Marketing Digest

Matt Cutts: Focus on Clarity When Creating Content

SEO 101 with Matt Cutts: When Creating Content, Focus on Clarity

Producing great content that will rank well on Google’s SERPs has always been a challenge for content marketers. While many content marketers focus on producing high-quality, optimized content, some forget the importance of producing content that is both accessible and comprehensible for readers.

In a Google Webmasters video dated February 26, 2014, someone asked Google’s Matt Cutts if Google is more inclined to rank content that is easier to read or more scientific in nature.

Cutts admitted that he “spent more time thinking about [this question] than [he] did a lot of other questions [that day]”. Cutts went on to admit that “the clarity [of what a person writes] matters a lot”.

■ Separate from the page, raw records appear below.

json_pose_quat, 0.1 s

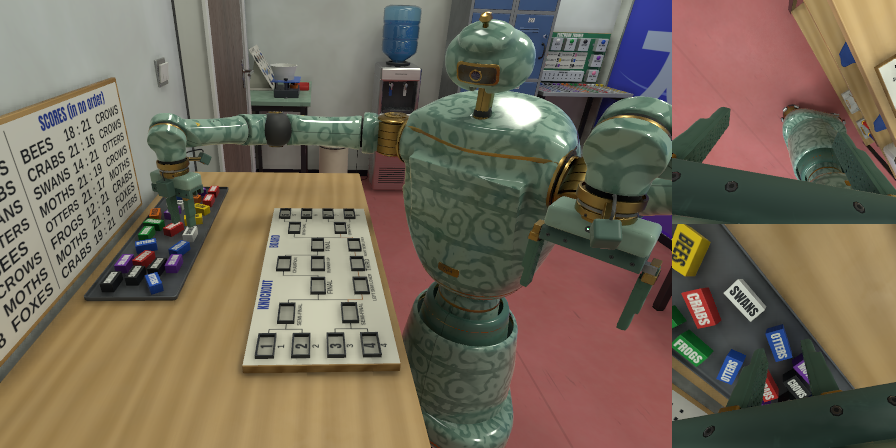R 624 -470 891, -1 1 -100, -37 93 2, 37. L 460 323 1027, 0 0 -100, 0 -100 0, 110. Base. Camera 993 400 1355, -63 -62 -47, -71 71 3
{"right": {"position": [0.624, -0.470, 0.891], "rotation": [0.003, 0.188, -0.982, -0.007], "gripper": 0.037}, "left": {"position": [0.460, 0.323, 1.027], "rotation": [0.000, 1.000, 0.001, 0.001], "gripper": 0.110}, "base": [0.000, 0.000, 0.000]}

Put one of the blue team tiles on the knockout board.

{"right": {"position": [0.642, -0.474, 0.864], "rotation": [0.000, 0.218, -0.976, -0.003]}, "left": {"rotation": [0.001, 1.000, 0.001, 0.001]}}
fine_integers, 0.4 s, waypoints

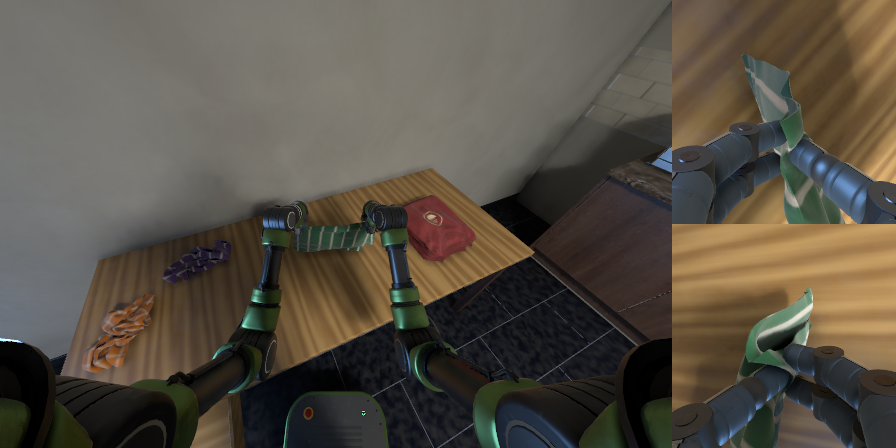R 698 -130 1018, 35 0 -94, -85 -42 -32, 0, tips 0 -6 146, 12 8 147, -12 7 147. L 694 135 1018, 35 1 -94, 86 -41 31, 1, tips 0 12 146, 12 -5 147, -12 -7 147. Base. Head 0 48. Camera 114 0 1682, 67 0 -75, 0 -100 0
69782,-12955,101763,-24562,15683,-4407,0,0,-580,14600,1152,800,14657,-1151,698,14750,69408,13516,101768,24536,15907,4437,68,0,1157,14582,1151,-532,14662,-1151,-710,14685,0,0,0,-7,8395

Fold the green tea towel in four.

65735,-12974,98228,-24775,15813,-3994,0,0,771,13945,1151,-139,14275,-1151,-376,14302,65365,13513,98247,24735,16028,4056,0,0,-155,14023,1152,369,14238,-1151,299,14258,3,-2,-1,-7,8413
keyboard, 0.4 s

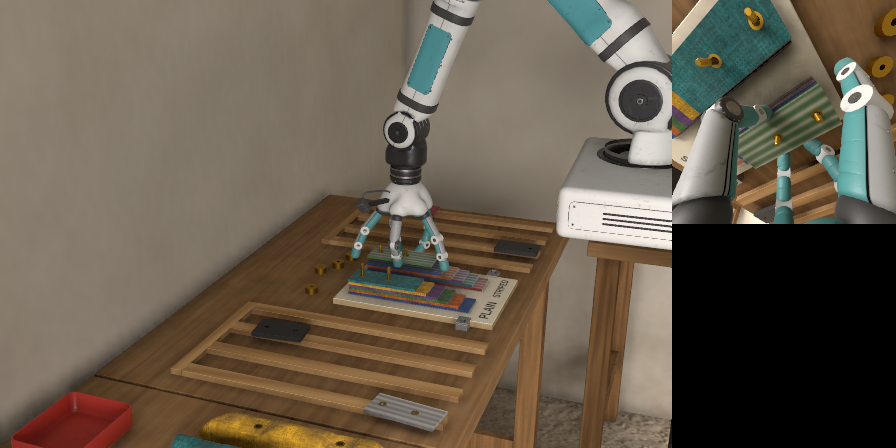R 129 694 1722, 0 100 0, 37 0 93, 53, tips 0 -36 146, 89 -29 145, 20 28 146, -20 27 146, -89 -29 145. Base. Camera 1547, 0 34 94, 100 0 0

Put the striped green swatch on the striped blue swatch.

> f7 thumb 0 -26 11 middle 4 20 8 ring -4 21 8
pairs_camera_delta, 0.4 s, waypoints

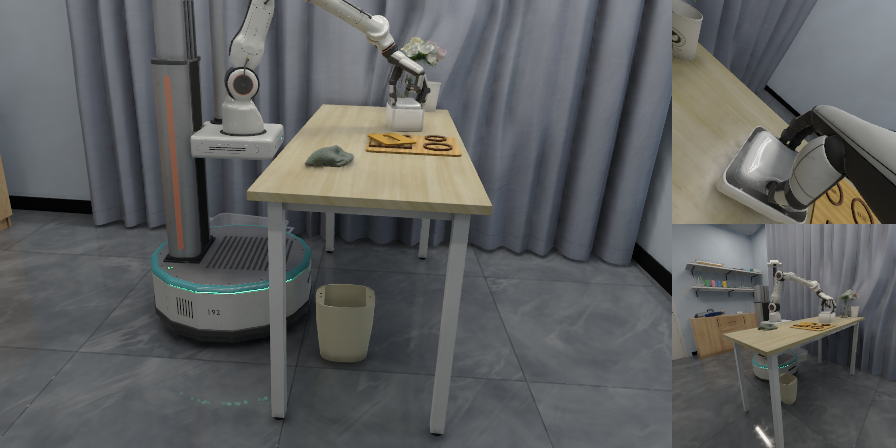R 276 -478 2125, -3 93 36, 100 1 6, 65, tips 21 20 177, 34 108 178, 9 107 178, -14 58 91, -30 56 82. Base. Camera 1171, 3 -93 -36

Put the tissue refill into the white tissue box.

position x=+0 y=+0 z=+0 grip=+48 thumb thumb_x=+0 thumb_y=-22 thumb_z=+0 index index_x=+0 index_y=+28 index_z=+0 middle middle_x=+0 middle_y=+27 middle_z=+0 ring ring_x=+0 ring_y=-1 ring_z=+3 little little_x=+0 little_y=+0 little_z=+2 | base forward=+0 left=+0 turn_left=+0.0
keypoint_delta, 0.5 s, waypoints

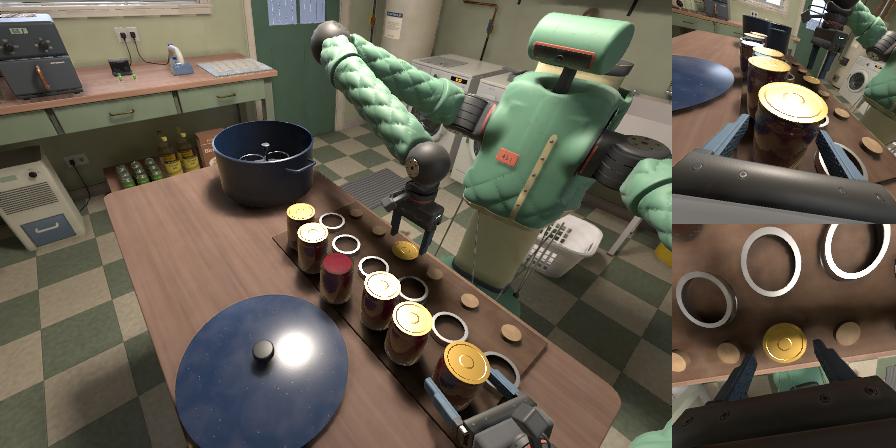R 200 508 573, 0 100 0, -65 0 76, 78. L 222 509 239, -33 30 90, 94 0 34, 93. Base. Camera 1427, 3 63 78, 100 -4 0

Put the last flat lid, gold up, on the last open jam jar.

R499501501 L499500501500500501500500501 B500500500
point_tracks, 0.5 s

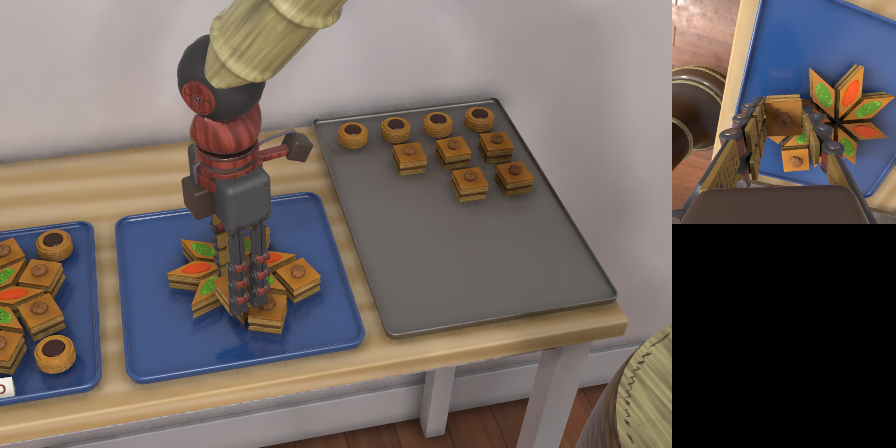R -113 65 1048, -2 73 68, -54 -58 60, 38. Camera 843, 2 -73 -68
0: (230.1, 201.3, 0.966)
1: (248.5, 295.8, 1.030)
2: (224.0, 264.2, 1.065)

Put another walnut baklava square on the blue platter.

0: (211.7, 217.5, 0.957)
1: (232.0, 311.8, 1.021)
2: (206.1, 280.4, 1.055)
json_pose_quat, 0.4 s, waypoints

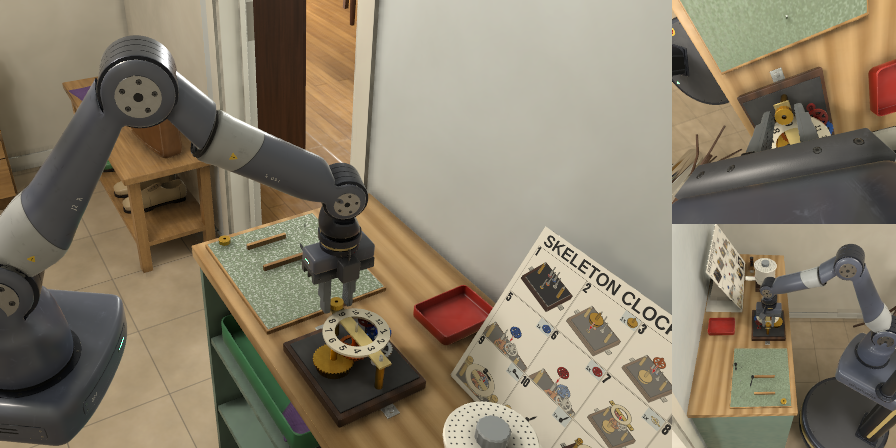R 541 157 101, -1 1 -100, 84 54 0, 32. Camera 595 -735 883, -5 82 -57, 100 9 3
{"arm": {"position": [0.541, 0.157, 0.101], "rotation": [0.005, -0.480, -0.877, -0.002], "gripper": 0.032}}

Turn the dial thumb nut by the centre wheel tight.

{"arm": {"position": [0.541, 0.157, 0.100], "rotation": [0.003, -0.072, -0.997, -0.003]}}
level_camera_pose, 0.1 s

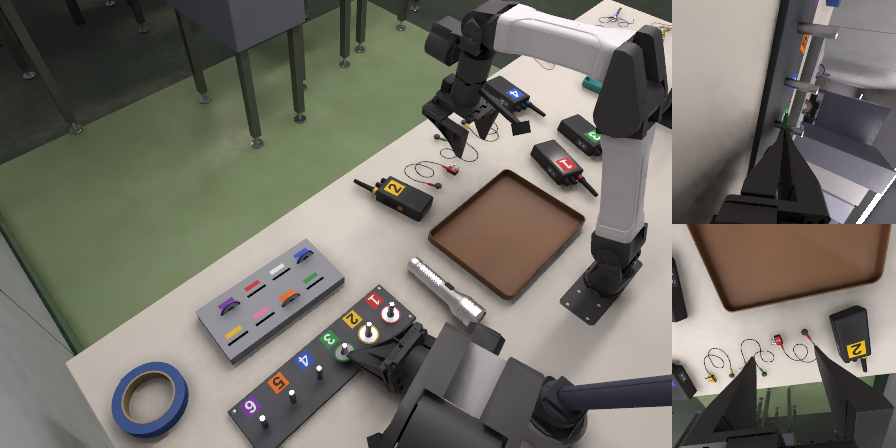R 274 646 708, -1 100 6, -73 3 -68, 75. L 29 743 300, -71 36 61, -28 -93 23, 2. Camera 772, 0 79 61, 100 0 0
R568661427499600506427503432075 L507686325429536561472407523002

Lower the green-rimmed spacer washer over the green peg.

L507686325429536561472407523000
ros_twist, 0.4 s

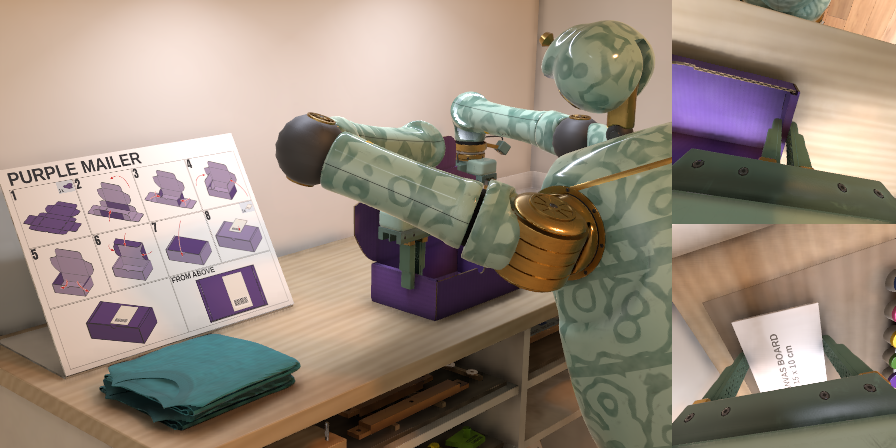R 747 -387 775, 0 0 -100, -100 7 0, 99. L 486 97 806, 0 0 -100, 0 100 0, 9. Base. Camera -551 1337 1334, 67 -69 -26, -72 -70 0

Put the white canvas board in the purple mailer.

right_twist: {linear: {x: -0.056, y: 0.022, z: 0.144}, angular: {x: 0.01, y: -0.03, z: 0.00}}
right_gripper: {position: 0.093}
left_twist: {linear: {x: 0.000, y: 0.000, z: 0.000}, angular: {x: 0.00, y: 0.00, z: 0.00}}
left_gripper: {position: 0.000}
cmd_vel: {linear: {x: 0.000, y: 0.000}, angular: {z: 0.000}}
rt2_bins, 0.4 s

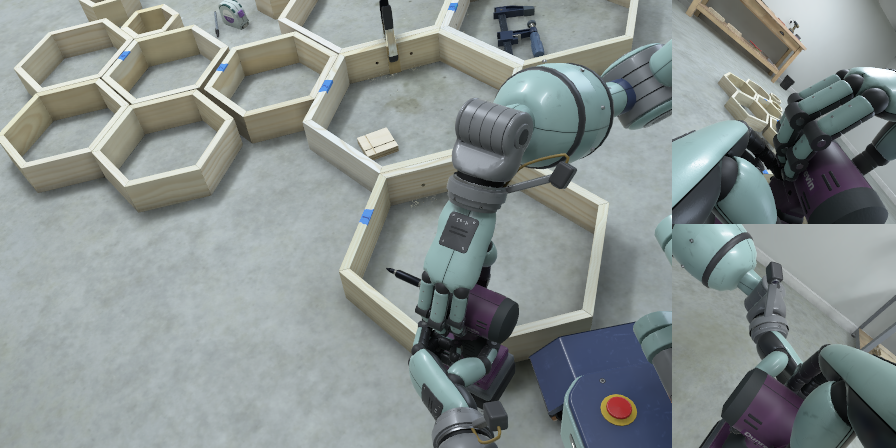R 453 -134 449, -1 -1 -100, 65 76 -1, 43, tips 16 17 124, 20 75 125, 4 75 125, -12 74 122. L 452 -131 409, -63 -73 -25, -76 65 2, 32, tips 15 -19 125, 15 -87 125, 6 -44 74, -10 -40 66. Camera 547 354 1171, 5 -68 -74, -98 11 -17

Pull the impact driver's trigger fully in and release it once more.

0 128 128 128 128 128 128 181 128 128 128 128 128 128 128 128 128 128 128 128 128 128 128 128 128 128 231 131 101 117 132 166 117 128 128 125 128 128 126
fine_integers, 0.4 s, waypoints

Cutts stated that if topics (no matter how technical or scientific) cannot be explained clearly to a 6th grader, than the person teaching the topic probably did not understand it well enough. He noted the times he would go searching for answers on Wikipedia, but would encounter pages that were “way too technical” and littered with “hyper-scientific terms”. While factually accurate, such content want “not all that understandable.”

He referenced the popular Explain Like I’m Five subreddit as one example of simplified explanations that the average person would understand. Aside from emphasizing clarity, Cutts affirmed that it is advisable to also add the correct scientific terms and industry jargon associated with the topic. Moreover, Cutts advised content creators to find an angle that would entice the reader or get them to truly understand the content, and avoid presenting them with “an opaque wall of scientific stuff”.

“If you’re saying something important but you can’t get it across, then sometimes you never got it across in the first place,” said Cutts. On the other hand, if a page is meant for industry professionals, it might make sense to have a page that uses industry terms familiar to the target audience.

Nevertheless, regardless of who the content is for, Cutts says that making the content as natural sounding as possible would benefit all readers, and is more likely to last longer than “something that’s…just a few scientific mumbo jumbo stuff.”

When creating content, do you focus more on technicality and accuracy, or readability and accessibility?